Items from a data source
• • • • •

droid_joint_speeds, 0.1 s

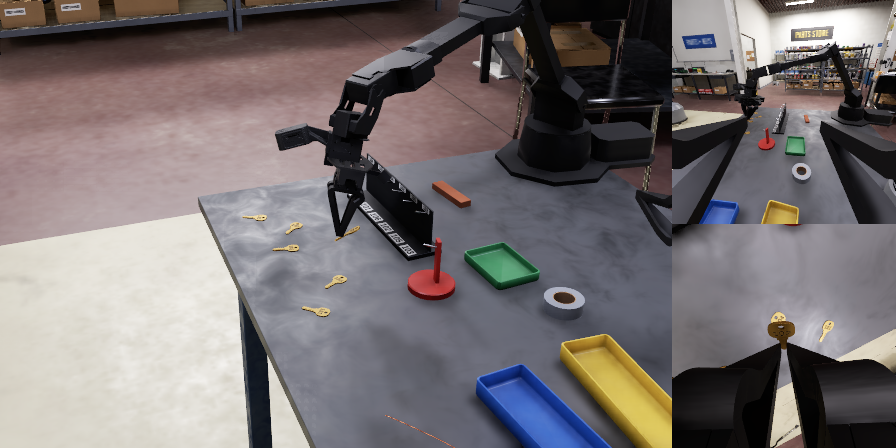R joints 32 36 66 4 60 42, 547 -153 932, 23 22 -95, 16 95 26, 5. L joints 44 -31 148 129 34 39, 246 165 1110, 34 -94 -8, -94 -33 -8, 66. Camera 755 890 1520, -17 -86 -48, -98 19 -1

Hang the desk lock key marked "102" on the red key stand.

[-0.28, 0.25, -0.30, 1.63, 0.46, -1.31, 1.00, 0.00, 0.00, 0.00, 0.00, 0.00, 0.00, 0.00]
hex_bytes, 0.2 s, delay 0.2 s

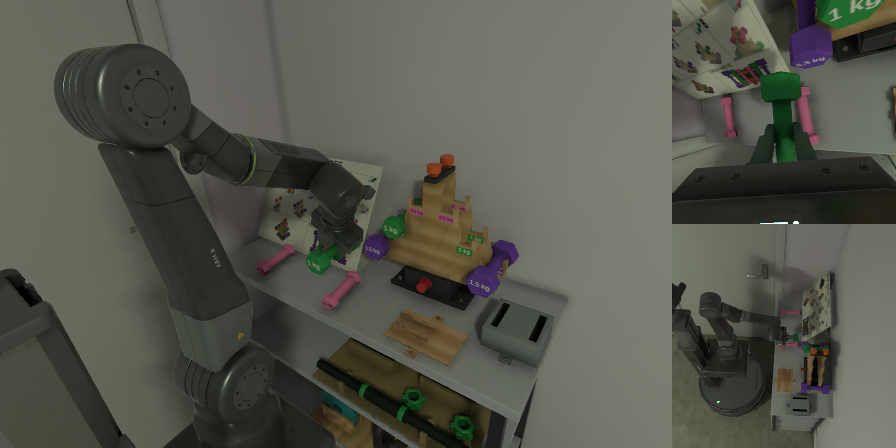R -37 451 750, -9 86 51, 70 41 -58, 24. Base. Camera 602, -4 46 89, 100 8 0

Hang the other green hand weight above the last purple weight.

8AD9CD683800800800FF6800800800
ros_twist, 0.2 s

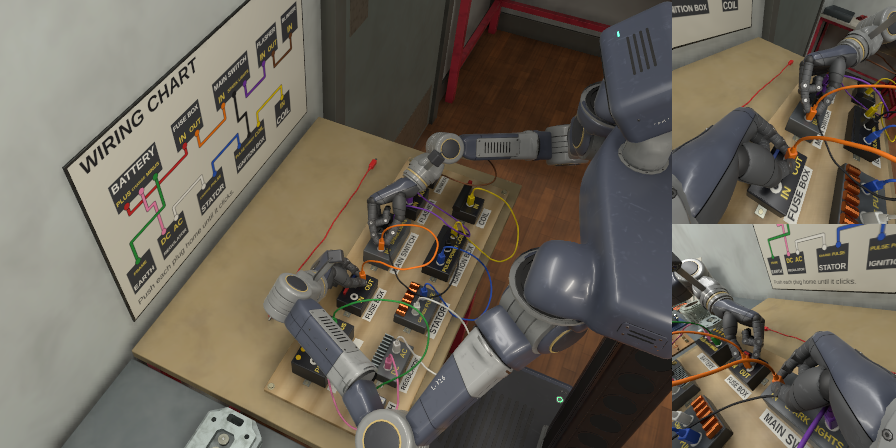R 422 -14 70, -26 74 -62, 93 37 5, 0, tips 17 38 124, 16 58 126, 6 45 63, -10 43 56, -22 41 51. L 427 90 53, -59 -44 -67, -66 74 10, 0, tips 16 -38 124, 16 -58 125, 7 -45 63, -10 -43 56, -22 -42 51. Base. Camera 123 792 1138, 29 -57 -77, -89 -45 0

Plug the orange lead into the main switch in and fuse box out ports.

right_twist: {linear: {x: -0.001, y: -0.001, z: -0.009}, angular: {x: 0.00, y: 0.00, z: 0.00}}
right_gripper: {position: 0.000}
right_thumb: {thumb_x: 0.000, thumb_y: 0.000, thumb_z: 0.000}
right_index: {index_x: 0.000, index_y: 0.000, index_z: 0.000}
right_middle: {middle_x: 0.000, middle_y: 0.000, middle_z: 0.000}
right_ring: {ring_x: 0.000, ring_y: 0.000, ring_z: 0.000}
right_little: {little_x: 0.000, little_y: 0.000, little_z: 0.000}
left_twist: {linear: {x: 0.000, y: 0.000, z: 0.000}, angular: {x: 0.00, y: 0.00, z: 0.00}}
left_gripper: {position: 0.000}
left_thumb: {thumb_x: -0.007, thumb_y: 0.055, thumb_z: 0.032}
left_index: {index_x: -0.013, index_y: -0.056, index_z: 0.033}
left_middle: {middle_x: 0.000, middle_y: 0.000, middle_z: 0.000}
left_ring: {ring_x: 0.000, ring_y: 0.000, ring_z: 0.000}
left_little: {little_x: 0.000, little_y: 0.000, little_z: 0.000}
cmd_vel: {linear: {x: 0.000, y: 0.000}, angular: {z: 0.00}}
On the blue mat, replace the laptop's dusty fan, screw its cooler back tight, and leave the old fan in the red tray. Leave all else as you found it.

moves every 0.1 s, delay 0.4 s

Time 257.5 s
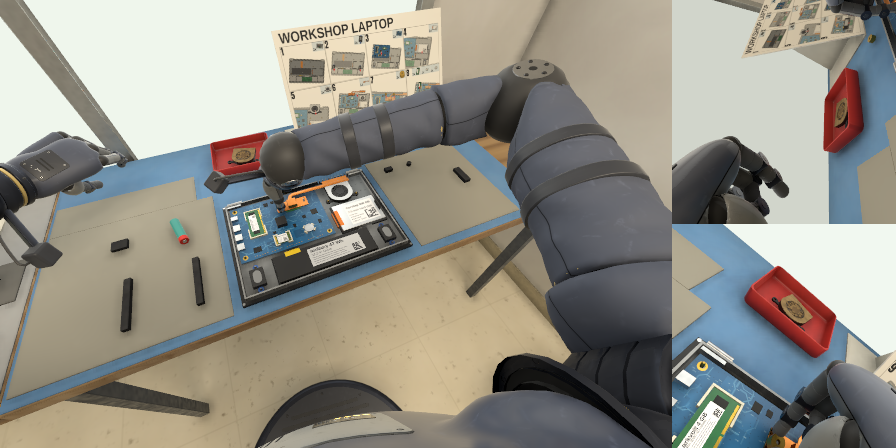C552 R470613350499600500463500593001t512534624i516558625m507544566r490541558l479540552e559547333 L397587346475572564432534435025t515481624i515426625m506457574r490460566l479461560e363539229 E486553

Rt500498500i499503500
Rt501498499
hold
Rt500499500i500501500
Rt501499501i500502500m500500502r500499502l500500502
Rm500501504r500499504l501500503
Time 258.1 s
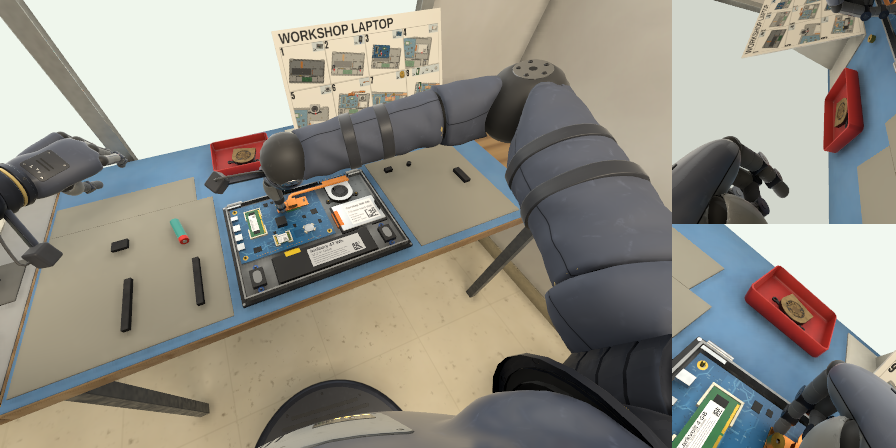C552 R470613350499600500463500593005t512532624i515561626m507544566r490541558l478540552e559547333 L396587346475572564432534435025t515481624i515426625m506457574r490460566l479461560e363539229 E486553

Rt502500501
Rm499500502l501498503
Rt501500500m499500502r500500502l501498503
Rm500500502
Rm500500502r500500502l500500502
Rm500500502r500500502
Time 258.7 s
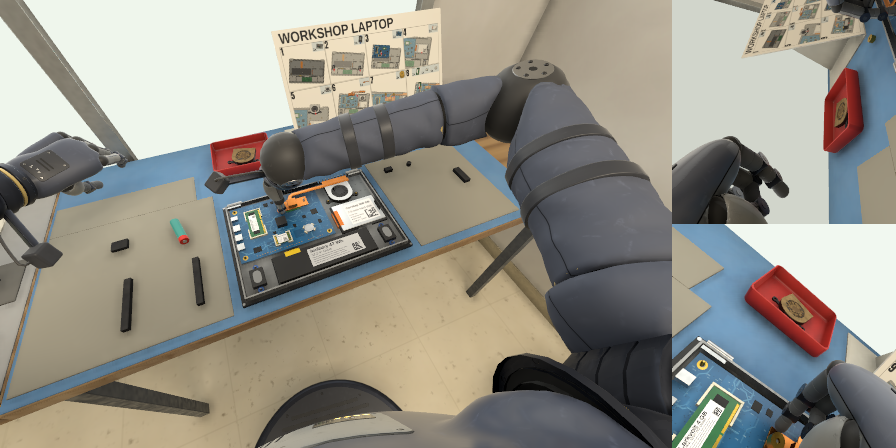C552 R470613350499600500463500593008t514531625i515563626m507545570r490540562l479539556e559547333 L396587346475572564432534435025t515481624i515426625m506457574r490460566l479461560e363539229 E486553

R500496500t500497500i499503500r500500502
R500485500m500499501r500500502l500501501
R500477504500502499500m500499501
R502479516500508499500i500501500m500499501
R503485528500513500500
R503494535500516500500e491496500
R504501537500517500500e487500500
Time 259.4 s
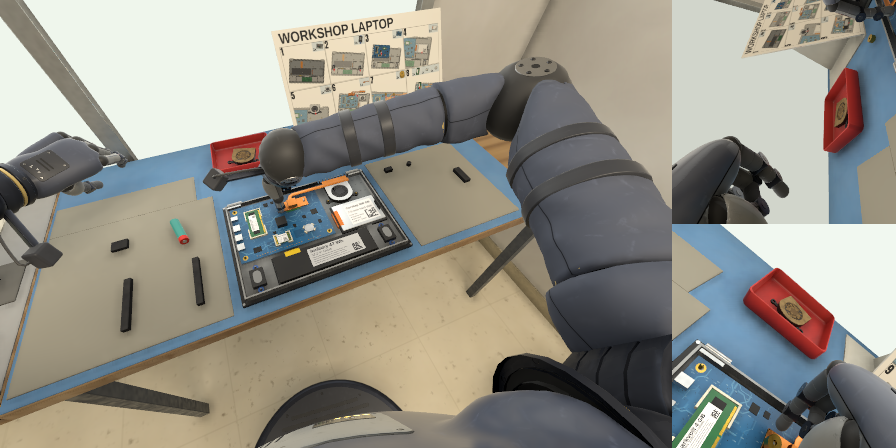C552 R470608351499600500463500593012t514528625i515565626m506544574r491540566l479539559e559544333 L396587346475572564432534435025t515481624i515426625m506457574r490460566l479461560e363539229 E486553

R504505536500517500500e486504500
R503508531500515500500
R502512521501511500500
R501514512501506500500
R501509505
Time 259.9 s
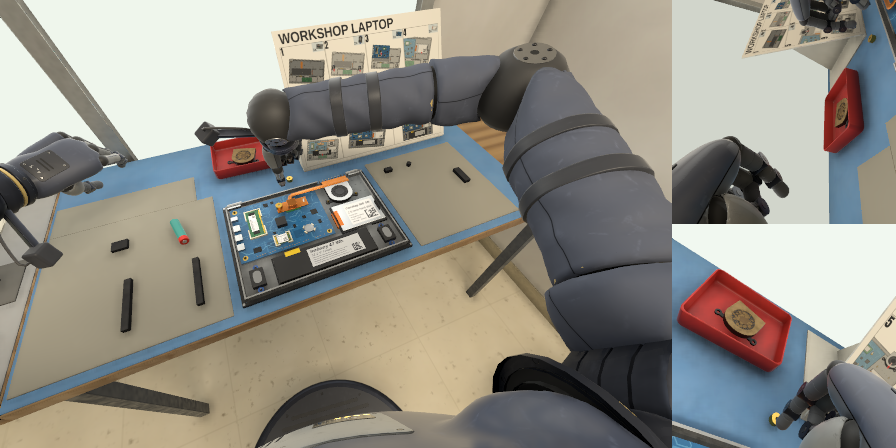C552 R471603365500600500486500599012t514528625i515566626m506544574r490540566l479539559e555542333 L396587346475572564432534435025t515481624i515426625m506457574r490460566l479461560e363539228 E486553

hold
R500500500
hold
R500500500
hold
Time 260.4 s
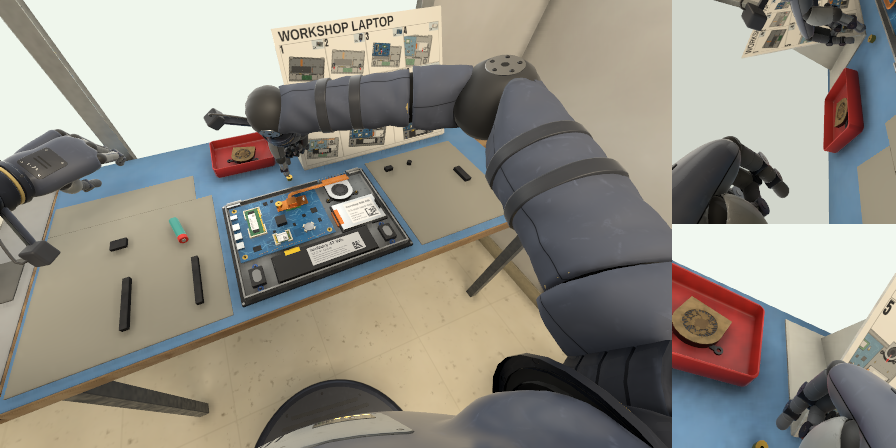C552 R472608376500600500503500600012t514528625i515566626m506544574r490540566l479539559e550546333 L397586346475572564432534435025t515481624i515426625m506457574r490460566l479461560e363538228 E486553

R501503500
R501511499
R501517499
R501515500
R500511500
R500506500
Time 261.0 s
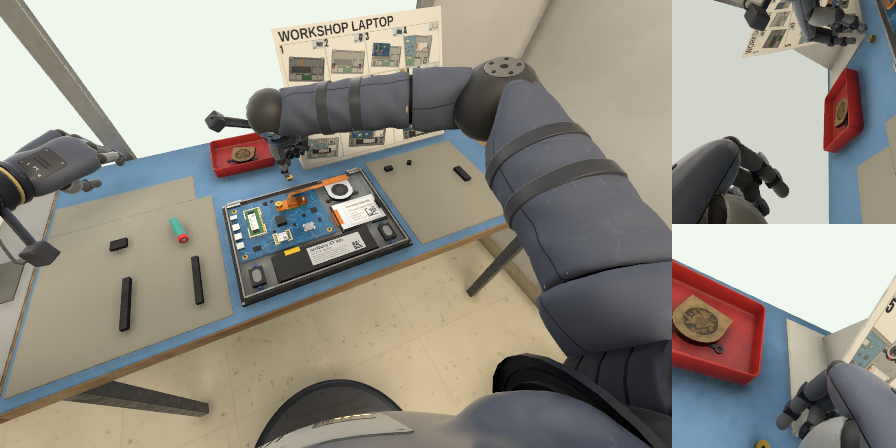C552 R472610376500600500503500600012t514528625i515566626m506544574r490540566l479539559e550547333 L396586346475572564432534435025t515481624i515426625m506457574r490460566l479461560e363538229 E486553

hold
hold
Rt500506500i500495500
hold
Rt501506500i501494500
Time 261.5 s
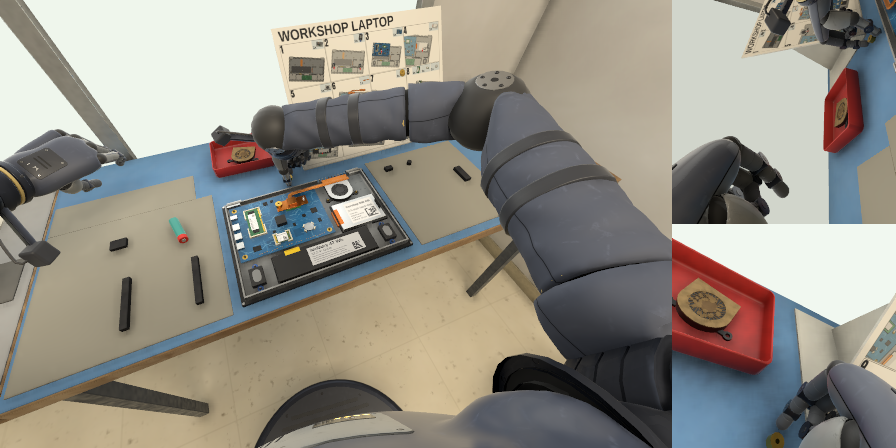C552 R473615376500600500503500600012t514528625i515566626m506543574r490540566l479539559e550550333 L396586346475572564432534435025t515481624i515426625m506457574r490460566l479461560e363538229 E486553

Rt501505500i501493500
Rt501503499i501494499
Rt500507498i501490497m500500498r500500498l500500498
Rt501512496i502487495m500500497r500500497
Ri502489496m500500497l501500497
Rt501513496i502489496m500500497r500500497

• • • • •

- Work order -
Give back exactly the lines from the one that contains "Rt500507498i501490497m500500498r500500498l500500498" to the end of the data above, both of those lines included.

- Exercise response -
Rt500507498i501490497m500500498r500500498l500500498
Rt501512496i502487495m500500497r500500497
Ri502489496m500500497l501500497
Rt501513496i502489496m500500497r500500497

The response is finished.